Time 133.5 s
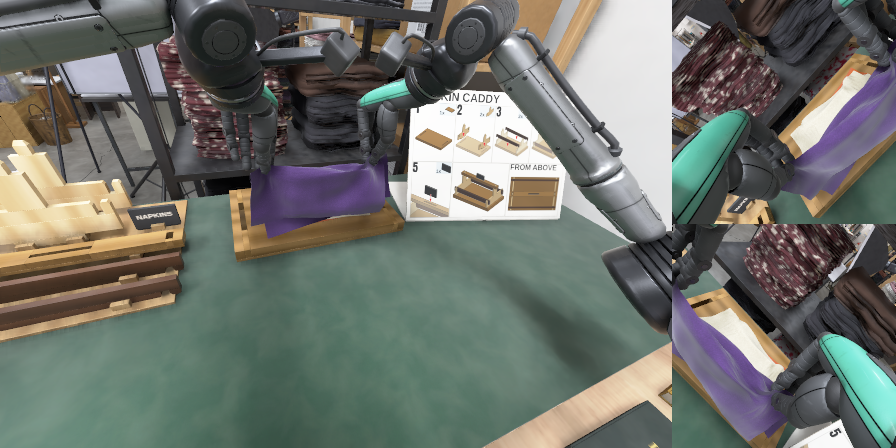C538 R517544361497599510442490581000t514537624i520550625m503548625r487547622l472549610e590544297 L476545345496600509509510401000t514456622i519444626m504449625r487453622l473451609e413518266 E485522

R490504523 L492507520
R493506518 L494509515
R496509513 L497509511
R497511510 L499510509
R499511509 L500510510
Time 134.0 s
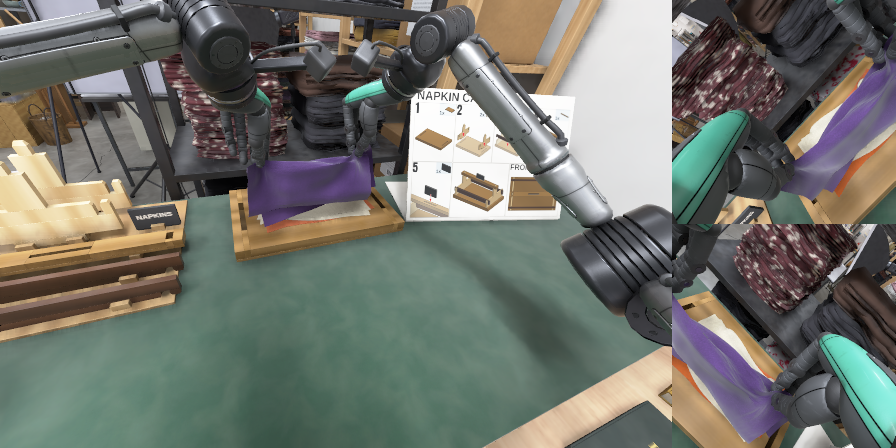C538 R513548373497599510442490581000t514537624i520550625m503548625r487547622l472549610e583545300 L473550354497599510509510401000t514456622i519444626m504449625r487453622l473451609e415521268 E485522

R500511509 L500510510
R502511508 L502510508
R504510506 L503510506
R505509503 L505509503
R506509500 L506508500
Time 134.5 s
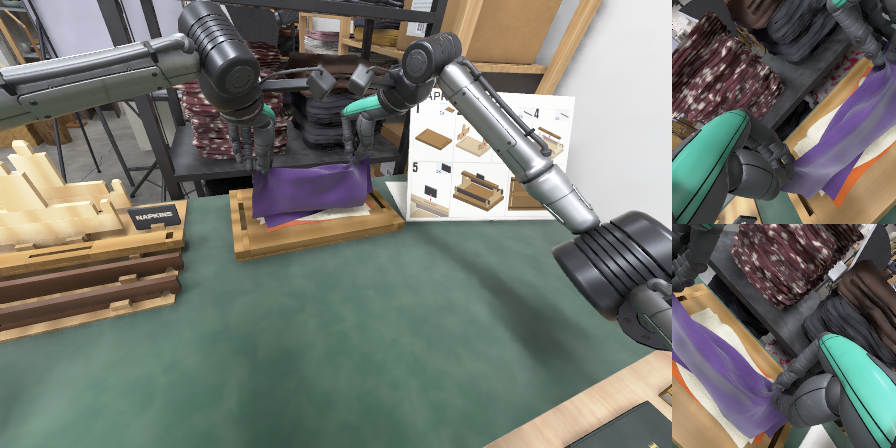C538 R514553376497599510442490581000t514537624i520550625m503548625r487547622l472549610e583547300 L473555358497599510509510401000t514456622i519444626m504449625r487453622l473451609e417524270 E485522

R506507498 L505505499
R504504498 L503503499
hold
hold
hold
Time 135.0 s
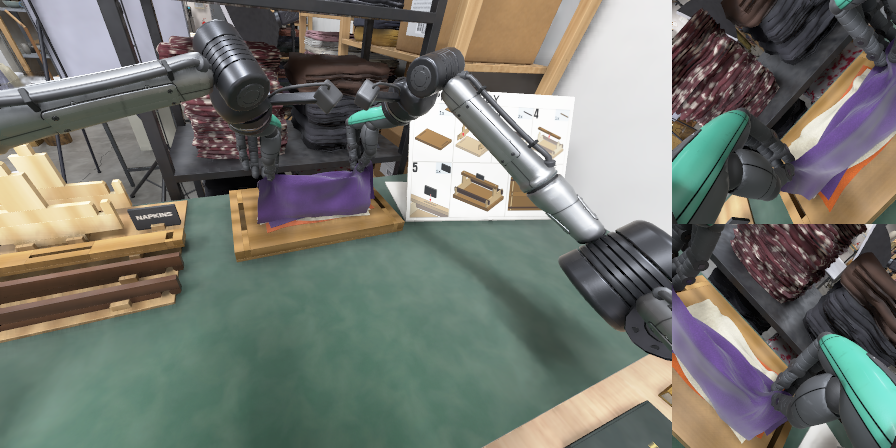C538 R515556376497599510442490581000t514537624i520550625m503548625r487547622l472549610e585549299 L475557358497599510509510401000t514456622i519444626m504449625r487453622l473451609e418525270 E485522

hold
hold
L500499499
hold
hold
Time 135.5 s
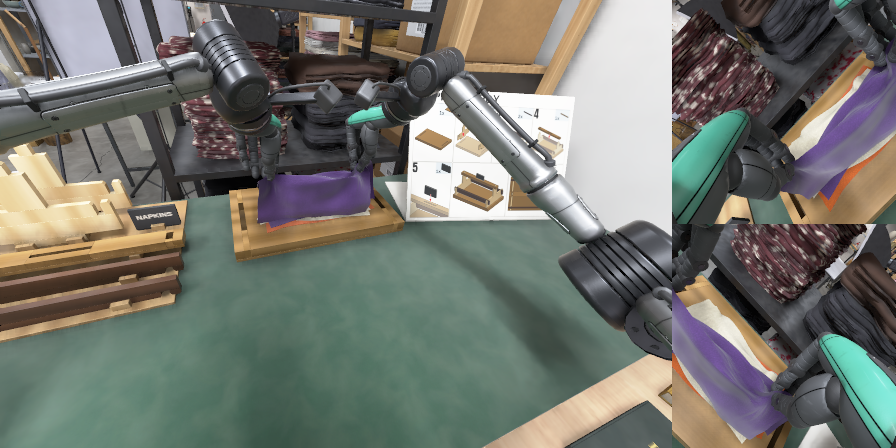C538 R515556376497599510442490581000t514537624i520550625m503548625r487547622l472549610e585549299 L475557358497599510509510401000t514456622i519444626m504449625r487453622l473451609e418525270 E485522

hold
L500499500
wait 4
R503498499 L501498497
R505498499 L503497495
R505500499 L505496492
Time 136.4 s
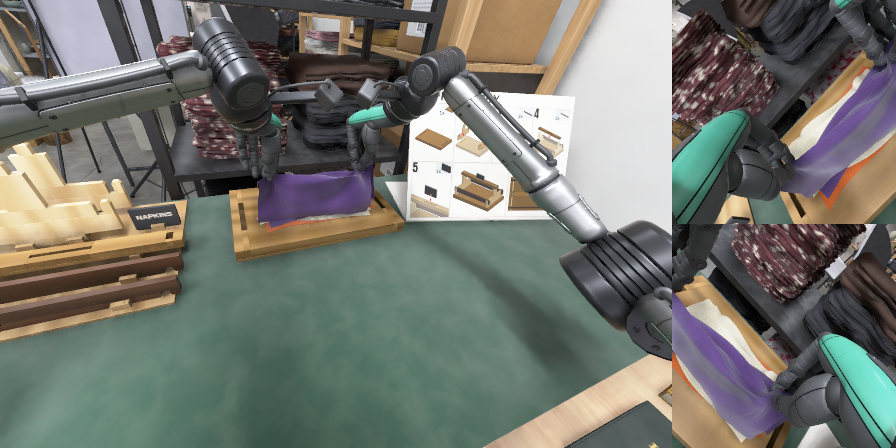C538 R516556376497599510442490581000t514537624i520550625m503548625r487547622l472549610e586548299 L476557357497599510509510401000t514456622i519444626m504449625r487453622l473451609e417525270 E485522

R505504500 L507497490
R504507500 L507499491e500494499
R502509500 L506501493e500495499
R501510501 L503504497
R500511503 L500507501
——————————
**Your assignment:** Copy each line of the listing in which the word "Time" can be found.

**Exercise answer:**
Time 133.5 s
Time 134.0 s
Time 134.5 s
Time 135.0 s
Time 135.5 s
Time 136.4 s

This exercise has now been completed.